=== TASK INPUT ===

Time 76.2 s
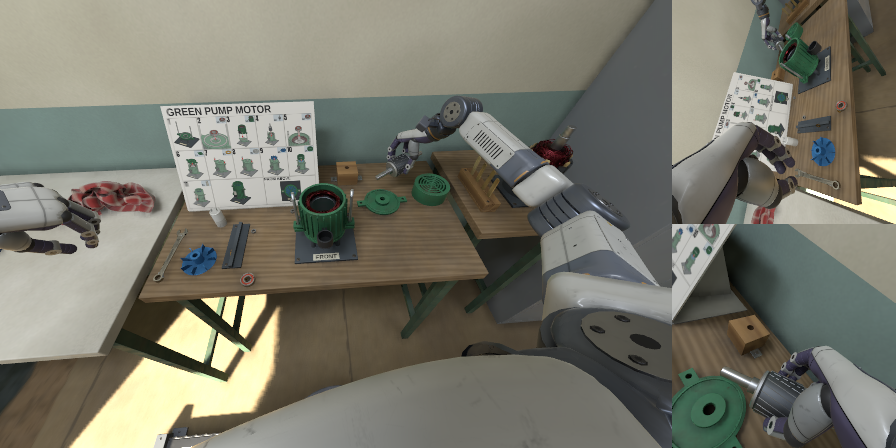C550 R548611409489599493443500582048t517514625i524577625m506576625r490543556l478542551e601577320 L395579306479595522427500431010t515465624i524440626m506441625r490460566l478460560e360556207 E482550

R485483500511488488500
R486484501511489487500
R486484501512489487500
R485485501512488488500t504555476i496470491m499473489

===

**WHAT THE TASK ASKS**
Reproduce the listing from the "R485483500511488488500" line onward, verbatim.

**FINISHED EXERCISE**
R485483500511488488500
R486484501511489487500
R486484501512489487500
R485485501512488488500t504555476i496470491m499473489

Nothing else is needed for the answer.